Mankind have a great aversion to intellectual labor; but even supposing knowledge to be easily attainable, more people would be content to be ignorant than would take even a little trouble to acquire it.
- Samuel Johnson
May 22nd, 2004, 01:57 PM
I wouldnt recommend deleting any .dll files. DLL files are used to run an application at startup. If you delete a .DLL (Dynamic link library) file that application might not function properly. If you do decide to delete system32.dll make sure to back your system up first. I also went to my favorite site google http://www.google.com/microsoft?hq=m...ystem32.dll%27
did a search on this check out the results. Hope this helps, Computernerd22
May 22nd, 2004, 02:08 PM
Here's an advice to all of you...some of you may already be doing this:
Know your computer and all the programs that run in it when you restart the PC. Hell take a screenshot if you have to. Every once in a while, press CTRL-ALT-Delete and see if there's anything extra running. There's a ton of free programs on the net that give you details of the programs that are running in your process viewer. If you think you got hit by spyware, Close your browser, press CTRL-ALT-Delete and kill the spyware processes. THen find the folder where it is located and delete all you can...sometimes a few files will be writte protected. Then run the necessarily tools to remove the registries and the remainder of the files. If your browser got hijacked, DO NOT OPEN your Internet Explorer. Right click on its link, go to properties and make sure your home page is set to something like google...and not some god forsaken link...or you'll have to start all over again. Sometimes you might have to boot in safe mode to remove all the files.

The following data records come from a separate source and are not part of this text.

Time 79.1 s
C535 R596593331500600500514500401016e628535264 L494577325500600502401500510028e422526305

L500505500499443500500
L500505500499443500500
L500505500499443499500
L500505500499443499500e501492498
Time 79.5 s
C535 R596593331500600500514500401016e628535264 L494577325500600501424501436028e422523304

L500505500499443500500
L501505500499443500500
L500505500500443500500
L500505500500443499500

Know your computer, Know what processes are running in it at any time, and know what each folder in your C:\ and in your C:\Program Files are. Not all spyware will name themselves as bluntly as BonziBuddy, or BargainBuddy...sometimes you might find a folder thats called Configuration and you'll think its a windows folder. Every once in a while go through your C and your program files folders and see what doesn't belong there. A lot of games, when you uninstall them, will also leave a folder with few files behind, such as save files, usernames, and user profiles. Delete those, it wont clean up much space but make it easier for you to be aware of what folders belong there.
May 22nd, 2004, 02:20 PM
Just one point and a question...jksearch is a browser hijacker that creates the system32.dll. If you look back through the log, you'll notice that it doesn't show up anywhere....so how did meeeeee know it was there? Because meeeeeee knows if jksearch shows up, then system32.dll is there, and if you don't get rid of it, it's going to keep coming back.
As has been stated, system32.dll is not a valid system file.

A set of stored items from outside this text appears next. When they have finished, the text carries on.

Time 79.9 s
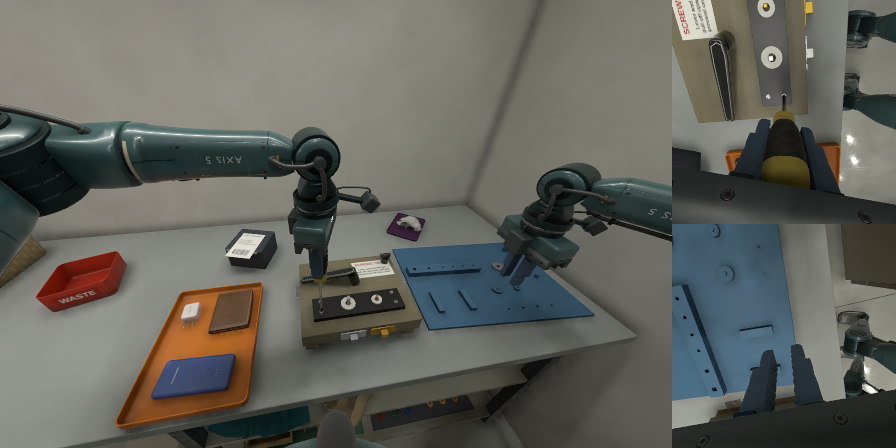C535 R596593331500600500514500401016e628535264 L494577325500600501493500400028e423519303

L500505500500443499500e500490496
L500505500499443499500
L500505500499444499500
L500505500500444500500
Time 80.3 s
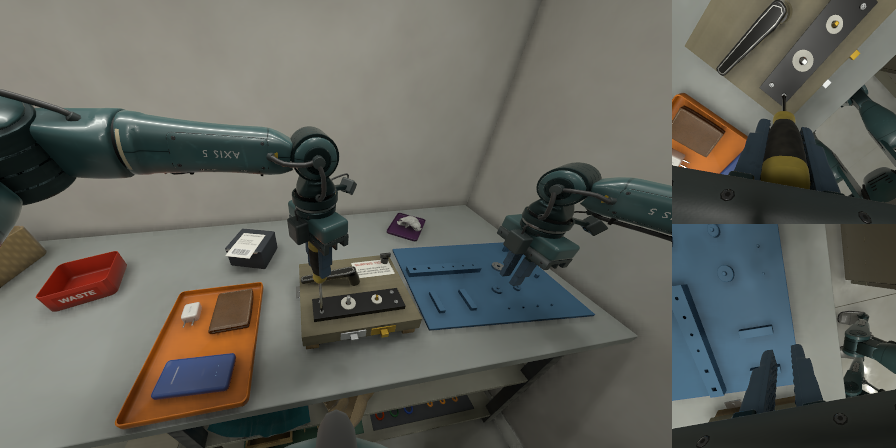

Computernerd, I'm sure I'm completely missing your point (sleep deprivation I suspect)...I looked through some of those links you found. You're right, in some cases system32.dll is called, but look at the context (for example):
O4 - HKLM\..\Run: [system32.dll] C:\WINDOWS\system\sysdll32.exe
The actual file being run is sysdll32.exe, which in this case is Backdoor.G_Door.c. Nowhere in any of those (and if I missed it, please point them out..I am often wrong, and I expect I will be wrong again ) does it say system32.dll is valid.
No legitimate system file ever shows up in the 04 class. In fact, one of the logs I just looked at completely missed the example above, and declared the log clean.
2nd edit: Do apostrophes work the same as quotation marks in Google? I didn't think they do??!